St. Jude’s study included 47 patients with high blood pressure that wasn’t managed with drug therapy.
Participants had an average of 176/96 mmHg baseline blood pressure, despite taking multiple medications, before the denervation procedure and an average of 148/87 mmHg after. More than 40% had systolic rates below 140 mmHg, according to a press release.
St. Jude won CE Mark approval in the European Union for the Enlightn system and announced commercial launch earlier this week.
The Enlightn system will compete against some big players, including Medtronic’s Symplicity which is on the road to FDA review with clinical trials approved in the U.S. last summer. The device has CE Mark approval and TGA listing in Australia, and last month won clearance from Health Canada.

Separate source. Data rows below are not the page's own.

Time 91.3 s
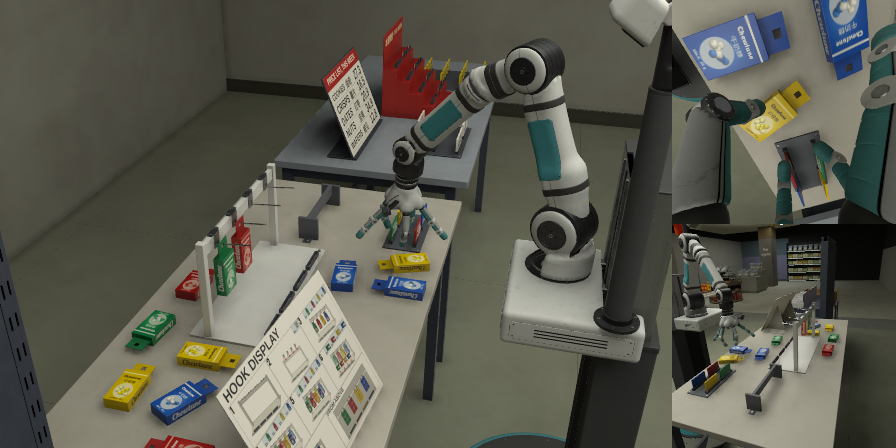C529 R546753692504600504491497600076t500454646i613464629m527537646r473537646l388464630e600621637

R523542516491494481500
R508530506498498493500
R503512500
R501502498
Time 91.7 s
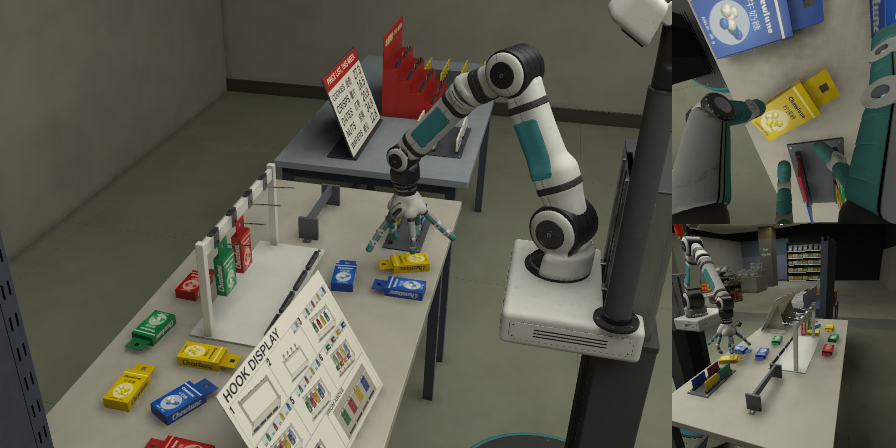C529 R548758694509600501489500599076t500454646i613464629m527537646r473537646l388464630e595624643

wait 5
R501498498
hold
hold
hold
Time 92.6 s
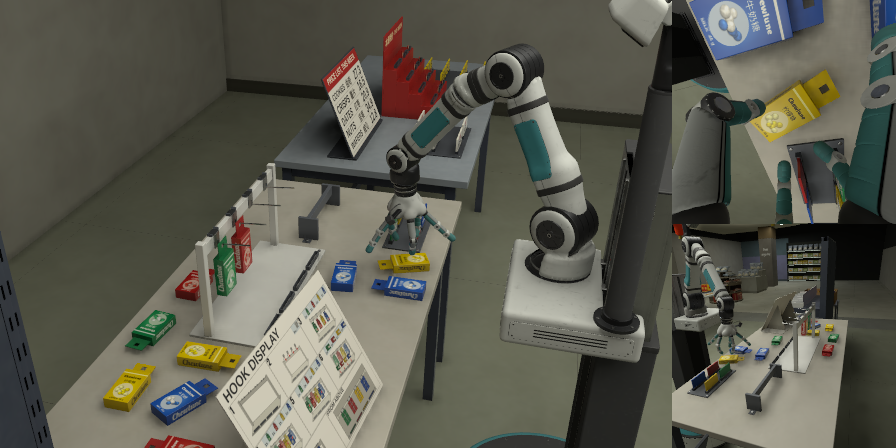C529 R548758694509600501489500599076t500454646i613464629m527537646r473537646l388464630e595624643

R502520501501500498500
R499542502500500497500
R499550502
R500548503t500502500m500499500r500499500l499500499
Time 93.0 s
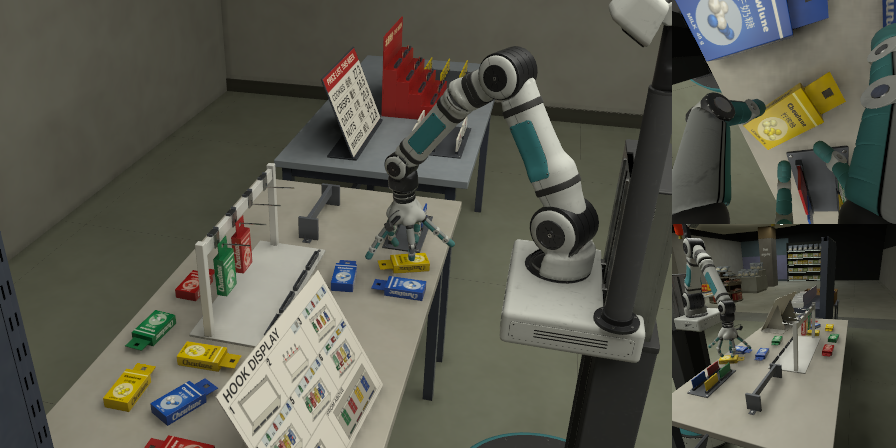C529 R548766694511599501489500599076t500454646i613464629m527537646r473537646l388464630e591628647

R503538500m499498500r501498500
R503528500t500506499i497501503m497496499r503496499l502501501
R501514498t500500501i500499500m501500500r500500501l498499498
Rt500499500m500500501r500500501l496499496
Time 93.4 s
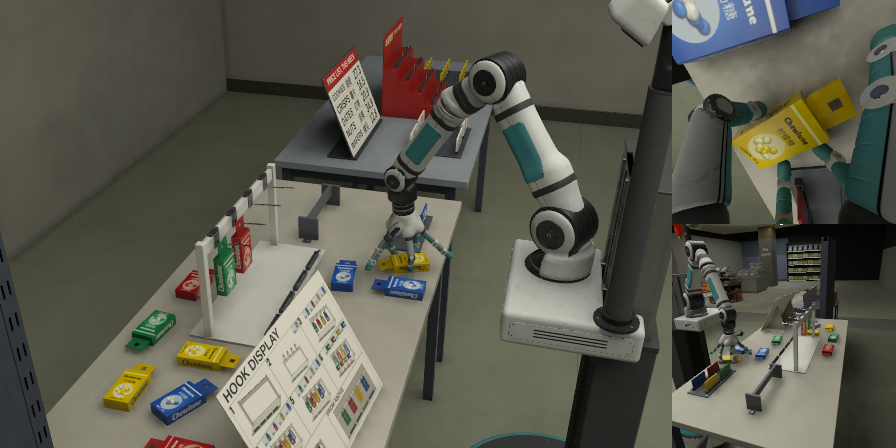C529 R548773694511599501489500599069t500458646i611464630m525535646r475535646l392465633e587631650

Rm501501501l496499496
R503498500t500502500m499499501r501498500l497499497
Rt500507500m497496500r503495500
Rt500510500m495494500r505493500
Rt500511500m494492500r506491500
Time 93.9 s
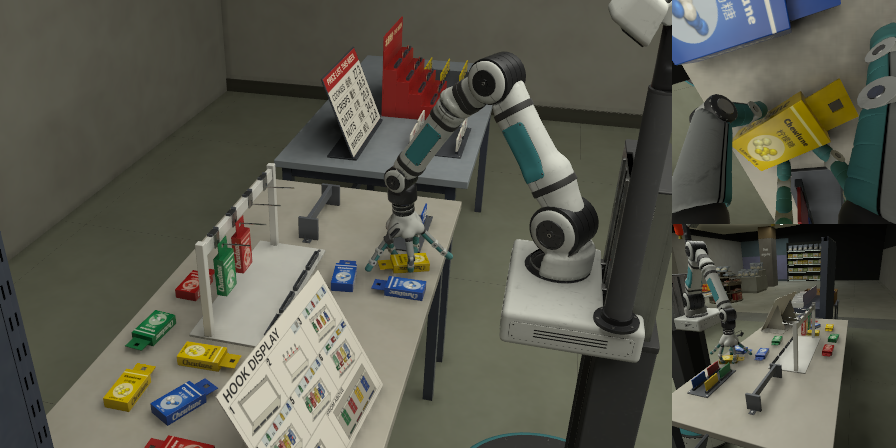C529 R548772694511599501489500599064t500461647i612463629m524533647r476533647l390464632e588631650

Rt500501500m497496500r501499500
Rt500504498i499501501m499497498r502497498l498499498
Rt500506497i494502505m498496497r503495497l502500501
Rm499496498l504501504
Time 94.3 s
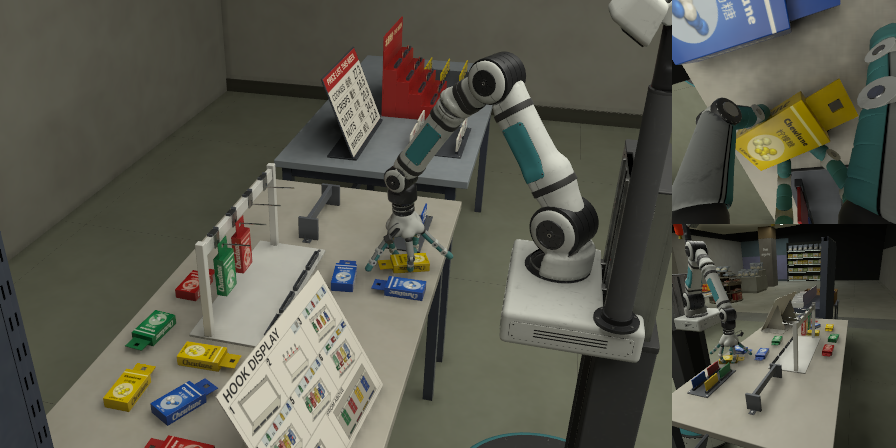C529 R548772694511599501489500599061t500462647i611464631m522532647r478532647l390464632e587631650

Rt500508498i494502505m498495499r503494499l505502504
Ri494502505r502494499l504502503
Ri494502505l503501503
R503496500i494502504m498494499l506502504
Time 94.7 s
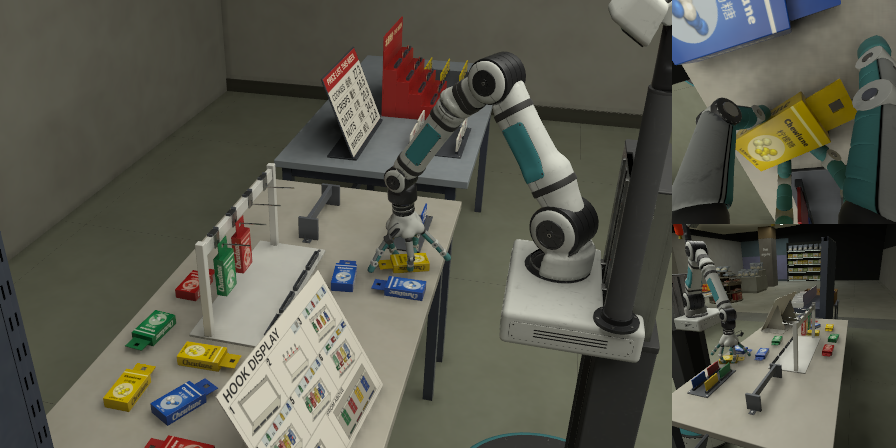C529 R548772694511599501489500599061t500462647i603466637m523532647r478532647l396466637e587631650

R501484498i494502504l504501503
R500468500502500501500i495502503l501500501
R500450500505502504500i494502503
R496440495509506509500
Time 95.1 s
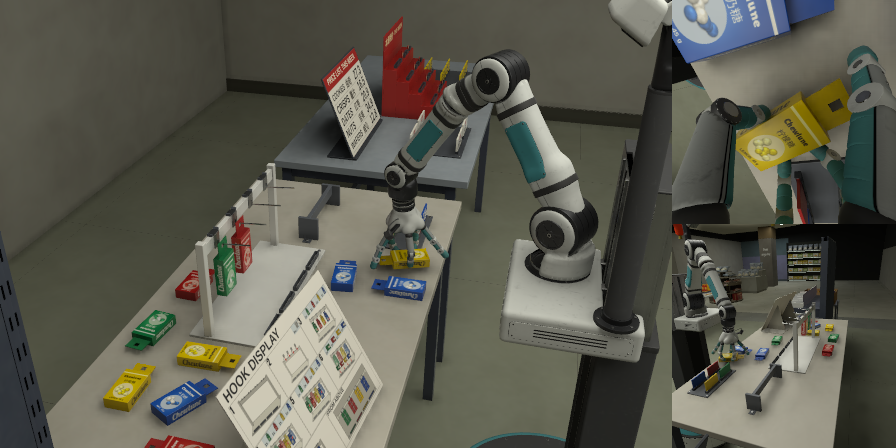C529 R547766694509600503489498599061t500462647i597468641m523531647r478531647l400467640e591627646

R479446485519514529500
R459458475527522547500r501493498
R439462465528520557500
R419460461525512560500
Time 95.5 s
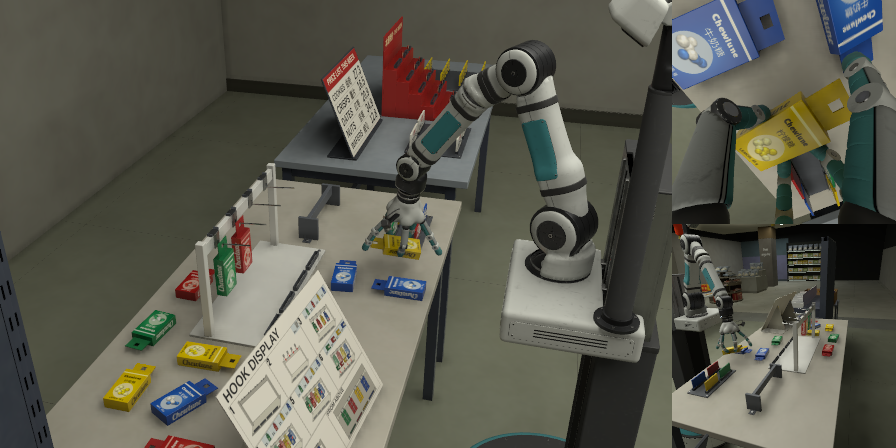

Fellow med-tech giant Covidien (NYSE:COV) recently vaulted into the renal denervation space with a surprise introduction of its OneShot system, which also has CE Mark approval in the European Union. The OneShot system was gained through the acquisition of Maya Medical late last month in a deal worth up to $230 million.
St. Jude this week also announced that it will provide updates on the ongoing study of its Portico transcatheter aortic valve implantation technology, which is slated for a limited European launch in 2012, according to a press release.